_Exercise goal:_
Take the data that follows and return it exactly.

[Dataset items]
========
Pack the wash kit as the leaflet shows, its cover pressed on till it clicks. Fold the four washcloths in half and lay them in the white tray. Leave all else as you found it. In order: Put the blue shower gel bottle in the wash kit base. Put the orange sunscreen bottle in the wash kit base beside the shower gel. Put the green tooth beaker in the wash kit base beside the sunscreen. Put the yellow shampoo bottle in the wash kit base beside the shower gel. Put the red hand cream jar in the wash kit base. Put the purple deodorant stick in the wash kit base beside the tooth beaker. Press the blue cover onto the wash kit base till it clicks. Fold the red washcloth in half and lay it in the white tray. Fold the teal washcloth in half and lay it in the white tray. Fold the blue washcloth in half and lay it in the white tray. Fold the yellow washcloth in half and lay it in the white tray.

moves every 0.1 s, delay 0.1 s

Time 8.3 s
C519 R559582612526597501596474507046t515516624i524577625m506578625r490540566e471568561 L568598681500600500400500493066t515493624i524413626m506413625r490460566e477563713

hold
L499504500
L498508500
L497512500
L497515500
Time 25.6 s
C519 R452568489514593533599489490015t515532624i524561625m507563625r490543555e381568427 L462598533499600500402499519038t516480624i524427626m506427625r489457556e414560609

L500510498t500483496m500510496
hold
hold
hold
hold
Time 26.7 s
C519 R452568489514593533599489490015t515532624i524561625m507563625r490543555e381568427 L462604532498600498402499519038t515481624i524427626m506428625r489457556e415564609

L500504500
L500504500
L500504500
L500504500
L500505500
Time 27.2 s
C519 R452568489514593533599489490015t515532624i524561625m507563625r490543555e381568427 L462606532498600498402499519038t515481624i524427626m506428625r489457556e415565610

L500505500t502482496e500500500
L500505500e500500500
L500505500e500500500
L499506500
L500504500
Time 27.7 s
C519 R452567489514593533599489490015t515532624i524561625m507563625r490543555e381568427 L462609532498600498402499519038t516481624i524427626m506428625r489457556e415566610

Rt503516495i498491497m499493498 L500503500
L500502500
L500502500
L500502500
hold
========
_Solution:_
Pack the wash kit as the leaflet shows, its cover pressed on till it clicks. Fold the four washcloths in half and lay them in the white tray. Leave all else as you found it. In order: Put the blue shower gel bottle in the wash kit base. Put the orange sunscreen bottle in the wash kit base beside the shower gel. Put the green tooth beaker in the wash kit base beside the sunscreen. Put the yellow shampoo bottle in the wash kit base beside the shower gel. Put the red hand cream jar in the wash kit base. Put the purple deodorant stick in the wash kit base beside the tooth beaker. Press the blue cover onto the wash kit base till it clicks. Fold the red washcloth in half and lay it in the white tray. Fold the teal washcloth in half and lay it in the white tray. Fold the blue washcloth in half and lay it in the white tray. Fold the yellow washcloth in half and lay it in the white tray.

moves every 0.1 s, delay 0.1 s

Time 8.3 s
C519 R559582612526597501596474507046t515516624i524577625m506578625r490540566e471568561 L568598681500600500400500493066t515493624i524413626m506413625r490460566e477563713

hold
L499504500
L498508500
L497512500
L497515500
Time 25.6 s
C519 R452568489514593533599489490015t515532624i524561625m507563625r490543555e381568427 L462598533499600500402499519038t516480624i524427626m506427625r489457556e414560609

L500510498t500483496m500510496
hold
hold
hold
hold
Time 26.7 s
C519 R452568489514593533599489490015t515532624i524561625m507563625r490543555e381568427 L462604532498600498402499519038t515481624i524427626m506428625r489457556e415564609

L500504500
L500504500
L500504500
L500504500
L500505500
Time 27.2 s
C519 R452568489514593533599489490015t515532624i524561625m507563625r490543555e381568427 L462606532498600498402499519038t515481624i524427626m506428625r489457556e415565610

L500505500t502482496e500500500
L500505500e500500500
L500505500e500500500
L499506500
L500504500
Time 27.7 s
C519 R452567489514593533599489490015t515532624i524561625m507563625r490543555e381568427 L462609532498600498402499519038t516481624i524427626m506428625r489457556e415566610

Rt503516495i498491497m499493498 L500503500
L500502500
L500502500
L500502500
hold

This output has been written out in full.